The visionary Treasury role inside the Bank Organisation – Part II
by Leonardo Orlando
Last time we focused on how the Treasury role inside the Bank Organisation has evolved over the past 10 years, going from a “passive” business centric role to a more “active” risk based one.
Treasury role has changed due to the new market context and related regulatory framework. This has made liquidity monitoring and control, one of the Bank’s organisation core pillars.
As already mentioned in previous writings, liquidity crisis during Lehman Brothers crash, has shown liquidity system weakness, related to the following main reasons:
- In the trading market, “domino effect” is quite relevant and sensitive. Currently market is composed by few big players, which are able to make market aversion profile change rapidly
- Customer risk aversion profile has changed as well. Common investment attitude has moved from medium-long term to short term timeline, then affecting the maturity ladder management
- Risk profile has impacted also on portfolio management, making Bank margin per transaction lower. As a consequence, Banks have been assuming a more active role in the market, losing the original “intermediary” profile. Banks have started taking position in the market, then assuming a completely different risk profile.
The combination of the three above elements has generated the need for a solid and stronger risk adjusted view, which aggregates all risks, creates a single view on the Bank’s risk exposure and then provides guidelines on portfolio management.
Now, the key question comes easy: Which function does need a risk aggregated view ?
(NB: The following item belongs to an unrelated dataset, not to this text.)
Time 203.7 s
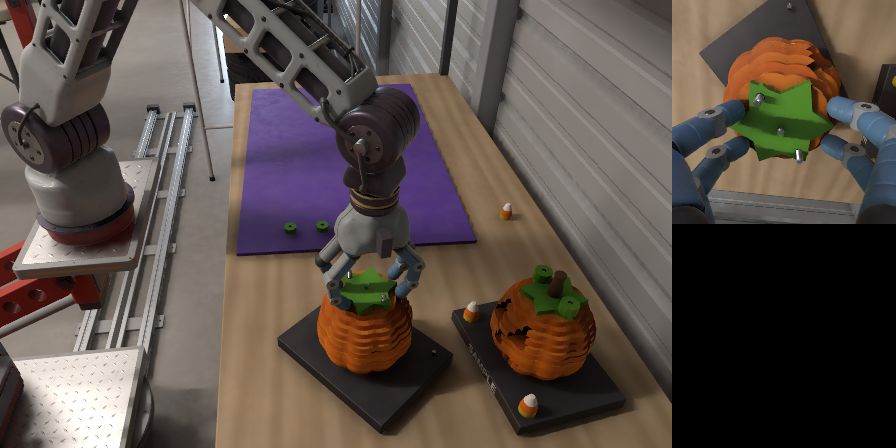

Before of answering to that question I will provide an answer to the followings:
- Which frequency would apply to the new information flow
- Which kind of control should be applied to that information
- Who is supposed to use that information
- The risk aggregation view frequency should follow the market data refresh process, which in theory could occur on a daily basis. It implies that Bank’s risk profile should change daily, according to the market data. In a big Organisation, this becomes almost impossible to manage, if you just think about all implied changes and the uncertainty that it will generate. Then a good compromise would be to have a one off risk profile framework set up, which can occur on a quarterly basis and then a risk profile adjustment which can occur on a daily basis, according to the risk profile and the predefined threshold.
- Risk limits should be set up from an independent authority, which should control that predefined thresholds are respected on an on-going basis. The function in charge of the daily monitoring and control of risk should be then able to identify the risk implied by all transactions executed by the Bank and be able to realise when thresholds have been reached. At the same time an independent function should be able to have control of that information, even if at a less granular level, then being able to enforce policies and procedures to respect the predefined risk limits.
- Consumers of the risk aggregated view could be multiples, for different scope. For example, Treasury would need that information since it will be useful to know the risk implied by trades while Risk Management would need an aggregated risk view in order to identify consistency between risk taken and risk profile.
Having said that, Treasury needs to be recognised like the operational function which needs for the aggregated risk view, in order to monitor and control risk on a daily basis and provide continuous feedback to Risk Management.
So, even if Risk Management remains the independent function responsible for the overall risk management framework, Treasury plays a crucial role inside the defined framework, translating it into operational control and performing a risk adjusted portfolio analysis.